Anglesey Adventures offers a wide range of activities for the adventurous, including full and half day courses in coasteering, sea kayaking, gorge scrambling, rock climbing, raft building and abseiling. Alternatively, make your way across the causeway to romantic Llanddwyn Island, separated from Anglesey at high tide, or venture out by boat to nearby Puffin Island or cross the bridge to explore Holy Island. 

On Holy Island, bask in the sun at popular the popular Rhoscolyn and Trearddur beaches and climb the lighthouse at South Stack with a guided tour. Puffin Island is at the end of the Menai Strait, which divides Anglesey from North Wales. It’s worth a day trip from Beaumaris to see the wildlife, the views of the strait, and to fish in the rich waters surrounding the island. 

Getting There: Anglesey (along with Holy Island and Llanddwyn Island) can be reached by road from Bangor, 3 miles (5 km) away over the Menai Bridge; or Anglesey has a rail station, Holyhead.

Llanddwyn Island, Anglesey.

Llanddwyn Island, Anglesey

Worm’s Head, South Wales

Worm’s Head is a picture postcard icon, its island jutting out from the headland at Rhossili at the very end of the Gower Peninsula in South Wales. For a six hour window when the tide is out, you can scramble across the rocks before climbing its ridge and – if you’re lucky – spotting seals lolling about in the waters below. It’s a great vantage point to look back and admire the long beach at Rhossili, a favourite with surfers, family day trippers and courting couples alike. Visit the National Trust Visitor Centre at Rhossili for crossing times, or check ahead online.

Getting There: Worm’s Head can be visited as a day trip from Swansea, 20 miles (32 km) away. 

Die Gezeiteninsel Worms Head auf der Halbinsel Gower.

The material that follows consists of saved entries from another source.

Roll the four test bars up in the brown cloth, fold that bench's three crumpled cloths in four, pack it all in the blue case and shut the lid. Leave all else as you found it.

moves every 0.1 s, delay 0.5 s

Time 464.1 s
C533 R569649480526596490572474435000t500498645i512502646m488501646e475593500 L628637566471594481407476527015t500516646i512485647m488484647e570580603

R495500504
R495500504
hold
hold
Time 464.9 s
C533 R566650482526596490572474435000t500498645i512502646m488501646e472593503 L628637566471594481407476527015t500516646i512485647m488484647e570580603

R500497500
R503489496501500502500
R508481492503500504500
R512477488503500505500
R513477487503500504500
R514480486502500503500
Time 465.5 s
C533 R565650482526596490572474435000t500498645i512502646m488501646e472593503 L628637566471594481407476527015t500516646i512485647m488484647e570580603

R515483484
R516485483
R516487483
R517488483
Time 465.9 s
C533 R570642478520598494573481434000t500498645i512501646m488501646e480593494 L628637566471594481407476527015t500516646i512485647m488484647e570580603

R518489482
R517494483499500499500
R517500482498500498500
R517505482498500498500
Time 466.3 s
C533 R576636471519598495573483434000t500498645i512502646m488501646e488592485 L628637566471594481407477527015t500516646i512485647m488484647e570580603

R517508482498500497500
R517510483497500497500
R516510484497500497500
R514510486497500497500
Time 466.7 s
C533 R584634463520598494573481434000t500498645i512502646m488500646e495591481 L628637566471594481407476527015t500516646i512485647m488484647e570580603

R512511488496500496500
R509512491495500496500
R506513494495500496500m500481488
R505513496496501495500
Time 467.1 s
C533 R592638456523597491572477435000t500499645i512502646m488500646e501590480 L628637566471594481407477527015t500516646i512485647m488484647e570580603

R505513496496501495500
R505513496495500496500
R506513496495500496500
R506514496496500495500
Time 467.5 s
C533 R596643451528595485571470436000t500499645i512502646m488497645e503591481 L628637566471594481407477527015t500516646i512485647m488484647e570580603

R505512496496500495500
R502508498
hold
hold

Aerial view of Worm's Head and Rhossili Bay, Gower

Flat Holm, South Wales

From the Cardiff Bay barrage in South Wales, Flat Holm can be seen in the middle distance, seemingly at the centre of the Bristol Channel. The cliffs of English-owned Steep Holm tower over the lower level plateau of Welsh-owned Flat Holm at its side. Join a guided tour of the island and learn about its smuggling past and working lighthouse. It was from here that, in 1897, the first wireless signals were transmitted across open sea by Italian physicist Guglielmo Marconi. As Marconi’s first message asked: “Are you ready?”

Getting There: Flat Holm can be visited as a day trip from Cardiff as part of a 5 mile (8 km) boat trip.